Presentazione del Volume
L’Associazione “via Montereale” è particolarmente lieta di presentare il Quaderno n.4 dedicato alla produzione poetica dello scrittore haitiano Louis-Philippe Dalembert. Ciò nello spirito che per Statuto il sodalizio pordenonese si è dato nel voler onorare e diffondere le culture altre. In particolare, presentare Louis-Philippe Dalembert ci permette di concretizzare più compiutamente la sua prima venuta a Pordenone, nel marzo 2000. Ma ci permette soprattutto di porre l’accento su uno degli scrittori caraibici emergenti più interessanti dell’ultima generazione. Presentare le sue poesie in questa nostra collana costituisce un’occasione veramente unica e della quale siamo grati all’autore, soprattutto perchè attualmente, in Italia, manca conoscenza e diffusione adeguate della poesia haitiana. I grandi filoni di quest’arte, infatti, sono pressochè sconosciuti da noi. Riteniamo, pertanto, con la pubblicazione di questo Quaderno, di dare un contributo, seppure piccolo , a tale diffusione. Louis-Philippe Dalembert appartiene alla categoria di scrittori caraibici che lavorano fuori del proprio paese, appartiene quindi alla “littérature du dehors” come vengono chiamati questi scrittori a differenza di chi fa “littérature du dedans”, un elemento fondamentale per comprendere l’andamento e il valore migratorio che da Haiti va verso il resto del mondo.Va ricordato infatti che la popolazione dell’isola caraibica è stimata in 7 milioni e mezzo di abitanti dei quali, per motivi prevalentemente politici, 2 milioni vivono all’estero. Ciò spiega l’importanza della letteratura espressa in esilio. La poesia di Dalambert sembra un antico canto evocativo che dalla memoria collettiva si stacca per rinnovarsi attraverso l’esperienza delle parole di oggi, attraverso un linguaggio che non è, tuttavia, solo parola. E’ il linguaggio delle origini, intese come inizio della vita, un viaggio del dire intrapreso come metafora del tempo e dei sentimenti. Ma la parola di Dalembert resta incontaminata nonostante gli sviluppi del suo essere moderno, addirittura proiettato nel futuro. Resta incontaminata perchè ogni modernità è semplicemente un “modo” di porgersi. E dietro preme un bagaglio che da Storia si tramuta in favola e in lacrime allo stesso tempo.
L.C.
Campione di poesia francese/italiano
kariblues
à john n.
jouer à la marelle avec la mort
enfant malhabile tissant château de mots
à l’envers du destin
haie de rires d’anton
qui grèvent l’horizon
doigts entrelacés formant
arc d’insouciance
au fronton de la nuit
les mots n’exorcisent pas la mort
les vigiles ont séquestré le pont-levis
trois fois passera et la mort dira l’absolu
sans un seul regard pour l’histoire
préférant l’humain désarroi
pour écrire ses notes à rebours
trois fois passera
restera un conte d’aube
on trouva un meNdiant les yeux criblés
de mépris
(et la nuit qui s’en allait les mains noyées de sang)

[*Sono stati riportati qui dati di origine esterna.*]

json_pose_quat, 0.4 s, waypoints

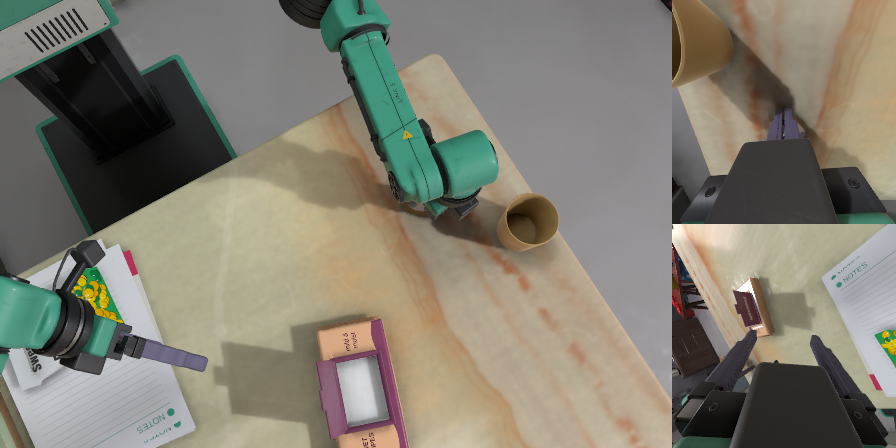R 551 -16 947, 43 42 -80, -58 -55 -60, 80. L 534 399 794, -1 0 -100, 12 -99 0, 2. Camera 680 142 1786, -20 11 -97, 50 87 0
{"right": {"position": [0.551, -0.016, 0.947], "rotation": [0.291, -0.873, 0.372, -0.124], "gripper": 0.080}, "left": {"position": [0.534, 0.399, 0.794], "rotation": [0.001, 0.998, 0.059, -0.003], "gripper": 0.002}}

il fait tant de mort dans les yeux de mon île
a john n.
giocare a campana con la morte
fanciullo maldestro che tesse castelli di parole
al rovescio del destino
siepi e sorrisi di un tempo
che gravano l’orizzonte
dita intrecciate a formare
arco di spensieratezza
sul frontone della notte
le parole non esorcizzano la morte
le sentinelle hanno sequestrato il ponte levatoio
tre volte passerà e la morte dirà l’assoluto
senza un solo sguardo per la storia
preferendo l’umano sgomento
per scrivere le sue note all’inverso
tre volte passerà
resterà una favola mattutina
si trovò un mendicante gli occhi crivellati
di disprezzo
(e la notte che se ne andava le mani inzuppate di sangue)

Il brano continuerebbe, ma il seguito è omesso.